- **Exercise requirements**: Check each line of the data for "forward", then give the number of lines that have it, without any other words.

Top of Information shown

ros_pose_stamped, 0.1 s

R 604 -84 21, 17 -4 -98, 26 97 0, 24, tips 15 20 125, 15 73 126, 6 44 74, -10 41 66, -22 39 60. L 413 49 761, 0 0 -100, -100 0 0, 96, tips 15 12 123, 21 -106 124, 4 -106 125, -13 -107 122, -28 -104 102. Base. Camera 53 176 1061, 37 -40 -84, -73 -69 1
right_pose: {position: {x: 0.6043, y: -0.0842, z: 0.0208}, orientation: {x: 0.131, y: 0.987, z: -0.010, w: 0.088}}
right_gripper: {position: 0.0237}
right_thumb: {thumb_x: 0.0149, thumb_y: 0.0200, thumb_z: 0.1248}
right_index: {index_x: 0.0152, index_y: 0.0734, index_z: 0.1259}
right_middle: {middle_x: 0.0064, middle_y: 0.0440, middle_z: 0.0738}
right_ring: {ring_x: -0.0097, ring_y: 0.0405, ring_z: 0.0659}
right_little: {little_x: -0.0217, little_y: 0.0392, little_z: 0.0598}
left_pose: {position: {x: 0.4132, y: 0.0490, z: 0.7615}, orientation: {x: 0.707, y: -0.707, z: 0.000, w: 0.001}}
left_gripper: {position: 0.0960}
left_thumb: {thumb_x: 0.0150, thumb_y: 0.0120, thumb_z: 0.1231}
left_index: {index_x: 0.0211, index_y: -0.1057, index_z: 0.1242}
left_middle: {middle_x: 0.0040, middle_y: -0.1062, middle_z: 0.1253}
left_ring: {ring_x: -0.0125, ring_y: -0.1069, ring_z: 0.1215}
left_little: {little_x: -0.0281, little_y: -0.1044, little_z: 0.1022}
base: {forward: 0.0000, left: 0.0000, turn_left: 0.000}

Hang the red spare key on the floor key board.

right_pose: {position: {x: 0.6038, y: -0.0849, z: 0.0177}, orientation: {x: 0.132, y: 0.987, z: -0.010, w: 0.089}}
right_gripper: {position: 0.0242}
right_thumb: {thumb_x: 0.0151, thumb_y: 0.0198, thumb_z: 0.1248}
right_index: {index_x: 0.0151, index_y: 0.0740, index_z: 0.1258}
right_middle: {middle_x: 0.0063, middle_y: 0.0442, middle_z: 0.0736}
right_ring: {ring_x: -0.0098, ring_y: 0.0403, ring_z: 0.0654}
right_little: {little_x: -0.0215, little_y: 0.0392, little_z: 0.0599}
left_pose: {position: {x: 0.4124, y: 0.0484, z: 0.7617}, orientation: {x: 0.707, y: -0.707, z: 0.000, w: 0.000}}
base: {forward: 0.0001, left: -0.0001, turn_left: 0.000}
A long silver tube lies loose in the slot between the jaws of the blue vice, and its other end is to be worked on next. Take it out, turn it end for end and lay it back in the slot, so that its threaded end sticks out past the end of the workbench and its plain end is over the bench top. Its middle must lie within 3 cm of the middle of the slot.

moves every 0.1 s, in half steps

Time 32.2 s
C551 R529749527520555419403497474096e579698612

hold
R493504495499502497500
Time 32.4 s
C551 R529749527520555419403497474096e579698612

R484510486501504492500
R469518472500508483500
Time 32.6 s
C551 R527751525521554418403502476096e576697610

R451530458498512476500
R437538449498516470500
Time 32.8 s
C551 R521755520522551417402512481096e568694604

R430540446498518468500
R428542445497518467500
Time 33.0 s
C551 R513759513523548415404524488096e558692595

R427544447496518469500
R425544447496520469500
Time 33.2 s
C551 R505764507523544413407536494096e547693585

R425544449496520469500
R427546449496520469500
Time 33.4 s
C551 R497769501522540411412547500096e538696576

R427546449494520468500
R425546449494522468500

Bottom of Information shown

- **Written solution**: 2